Friends thought he was crazy for eyeing a move to Puerto Rico. Many suggested that he could move south, say, to Texas or maybe Florida, and get the warm weather and still stay on the mainland.

No thanks.

“I’ve spent time in both of those places,” Bynum says, “and the racial undertones are not so underlying as people would like to make them out to be.”

I’ve been abroad once — to France — and the difference that I noted was stark. America — through cable television, through movies, through language (who doesn’t know what “inner-city” and “working-class whites” are code for?), through wage differentials, through police tactics and every other imaginable metric — is constantly reinforcing the notion of this is your America and this is ours.

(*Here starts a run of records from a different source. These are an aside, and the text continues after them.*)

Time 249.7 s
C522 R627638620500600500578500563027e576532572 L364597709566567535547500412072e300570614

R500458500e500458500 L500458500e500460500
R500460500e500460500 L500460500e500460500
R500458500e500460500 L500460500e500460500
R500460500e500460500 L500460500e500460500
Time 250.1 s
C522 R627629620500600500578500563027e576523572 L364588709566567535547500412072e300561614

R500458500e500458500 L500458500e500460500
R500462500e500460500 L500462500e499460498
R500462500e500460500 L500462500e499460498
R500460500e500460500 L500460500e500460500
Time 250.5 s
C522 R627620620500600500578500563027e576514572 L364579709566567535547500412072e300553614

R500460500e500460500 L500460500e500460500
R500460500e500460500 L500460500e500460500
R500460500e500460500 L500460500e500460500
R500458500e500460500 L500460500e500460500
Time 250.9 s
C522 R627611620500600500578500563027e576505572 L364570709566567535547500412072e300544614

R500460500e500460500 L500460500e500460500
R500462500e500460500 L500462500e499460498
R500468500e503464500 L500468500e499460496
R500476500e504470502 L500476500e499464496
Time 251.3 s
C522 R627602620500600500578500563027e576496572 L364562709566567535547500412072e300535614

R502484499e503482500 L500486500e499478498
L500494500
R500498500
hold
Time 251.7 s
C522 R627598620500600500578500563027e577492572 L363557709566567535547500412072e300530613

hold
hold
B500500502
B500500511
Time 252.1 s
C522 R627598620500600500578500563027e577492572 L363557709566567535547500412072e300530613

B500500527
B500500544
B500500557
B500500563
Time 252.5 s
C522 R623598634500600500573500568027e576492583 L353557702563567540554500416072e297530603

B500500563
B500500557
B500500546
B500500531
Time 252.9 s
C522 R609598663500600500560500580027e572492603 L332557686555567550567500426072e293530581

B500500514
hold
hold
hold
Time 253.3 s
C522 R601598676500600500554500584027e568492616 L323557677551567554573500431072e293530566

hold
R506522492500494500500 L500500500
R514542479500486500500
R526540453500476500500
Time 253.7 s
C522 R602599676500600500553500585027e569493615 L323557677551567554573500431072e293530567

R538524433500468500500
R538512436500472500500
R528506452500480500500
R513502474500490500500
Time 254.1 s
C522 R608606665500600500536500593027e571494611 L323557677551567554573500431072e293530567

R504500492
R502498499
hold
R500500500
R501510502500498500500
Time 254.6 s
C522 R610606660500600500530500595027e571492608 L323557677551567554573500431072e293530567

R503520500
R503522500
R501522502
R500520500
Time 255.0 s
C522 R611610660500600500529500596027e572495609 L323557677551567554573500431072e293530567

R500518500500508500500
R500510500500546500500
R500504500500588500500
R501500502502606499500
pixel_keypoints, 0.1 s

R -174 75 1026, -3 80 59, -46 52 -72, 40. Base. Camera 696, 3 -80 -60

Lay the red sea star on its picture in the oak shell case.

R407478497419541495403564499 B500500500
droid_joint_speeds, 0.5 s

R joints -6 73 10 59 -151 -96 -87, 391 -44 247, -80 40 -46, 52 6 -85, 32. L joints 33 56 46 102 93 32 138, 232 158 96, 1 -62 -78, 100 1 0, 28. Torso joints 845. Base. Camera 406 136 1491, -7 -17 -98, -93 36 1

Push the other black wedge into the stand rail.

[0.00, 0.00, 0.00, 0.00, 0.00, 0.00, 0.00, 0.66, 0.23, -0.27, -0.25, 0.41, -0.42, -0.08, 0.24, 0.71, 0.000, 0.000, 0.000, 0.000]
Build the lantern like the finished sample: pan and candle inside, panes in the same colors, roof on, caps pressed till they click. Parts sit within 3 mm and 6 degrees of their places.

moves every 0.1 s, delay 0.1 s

That burden, while not invisible in other countries — members of my church took a trip to China last year and were amazed at the attention they drew from locals who wanted to feel their hair and take selfies with them — is not the constant yoke anywhere like it is here. And it’s growing more pronounced as the president seeks to placate his base by equating white supremacists and those that oppose them the way he did this past summer in Charlottesville, Va.

Ironically, Bynum’s oldest grandson turns 5 next month. He was born on Nov. 6, 2012, the same day Barack Obama was re-elected. Bynum remembers feeling that day, the day his familial line got an extension, that maybe America had finally begun to seriously turn the corner. The way Bynum saw it, a re-election represented the country validating its first Black president and embracing four more years of hope and change that many thought would never come.

But all that optimism has disappeared as the country has gone in a dark direction more reminiscent of the 1960s. Before he decided to move, Bynum tried to find reasons to stay. He can’t put his finger on any.

“I keep searching for reasons to be remorseful,” Bynum said, “but I can’t find any.”